1,101, Paolo Espino, strikeouts: Espino was an All-Star only once last decade -- in 2010 with Double-A Akron in the Indians system -- so let this be his honor for longevity and consistency across the upper levels of the Minors. The 33-year-old right-hander was the only Minor League pitcher to reach quadruple-digits in strikeouts for the decades, and he beat that mark by 101. Espino picked up at least 100 K's in eight of his 10 seasons last decade. Of the two in which he didn't reach that milestone, one was his only Major League season of 2017, and during the other, he moved to the bullpen part time in the Rangers and Brewers systems in 2018. He finished out the decade on a stronger note, fanning 102 over 96 2/3 innings in the Nationals system last season, and he was a non-roster invitee to Washington's big league camp this spring. With a high-80s fastball and a four-pitch mix, Espino doesn't have the killer stuff to stand out on a scouting sheet, but the Panama native's ability to keep upper-level hitters off balance has kept him in baseball since 2006.

1,204 1/3, Jake Buchanan, innings pitched: Innings eaters (and ones with histories of solid results) tend to find roles over time, and that was the case for Buchanan, who made the Majors with the Astros, Cubs and Reds and also saw time in the D-backs, A's and Nationals systems in the past decade. The 30-year-old right-hander ended up playing both starting and relieving roles over that time, but he notably topped 140 innings on six different occasions, including most recently in 2018. Buchanan didn't rack up the amount of pitch-heavy strikeouts that would limit his starts through his career, and his elite ground-ball rates only helped his value at a time when most hitters were trying to get the ball in the air. Buchanan signed with High Point in the independent Atlantic League this offseason, but not before leaving his innings-heavy mark on Minor League mounds.

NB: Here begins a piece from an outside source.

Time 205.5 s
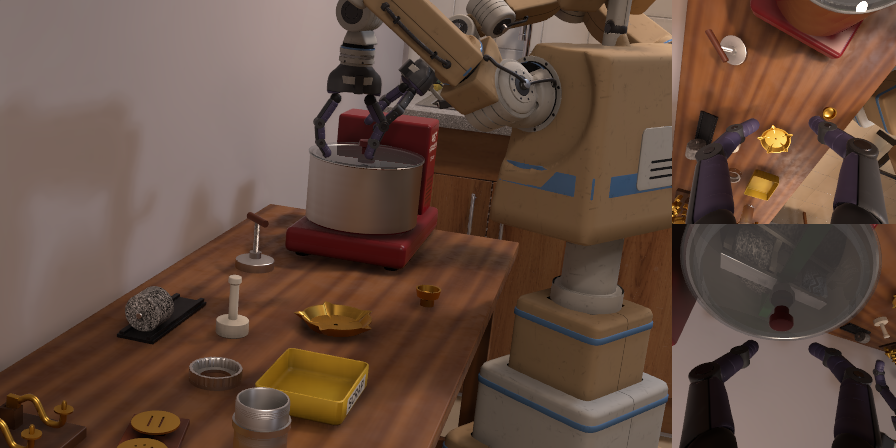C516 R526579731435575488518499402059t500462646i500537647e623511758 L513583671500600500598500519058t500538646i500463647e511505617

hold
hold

4,324, Ty Kelly, plate appearances: Norfolk. Tacoma. Memphis. Buffalo. Las Vegas. Lehigh Valley. Salt Lake. That's not a Hank Snow song. It's each of the Triple-A destinations Kelly called home since he first reached the Minors' highest level in 2012. The switch-hitting utilityman played every position but catcher during his career (including pitcher on three occasions) and finished with a wRC+ above 100 in nine of his 11 seasons. That ability to feature at multiple spots while still bringing Triple-A offensive value as a switch-hitter led to a lot of calls, even if Kelly only mustered a .203/.288/.323 line over 188 plate appearances in the Majors. He retired this offseason but is expected to be a part of Team Israel's Olympic team in Tokyo next summer.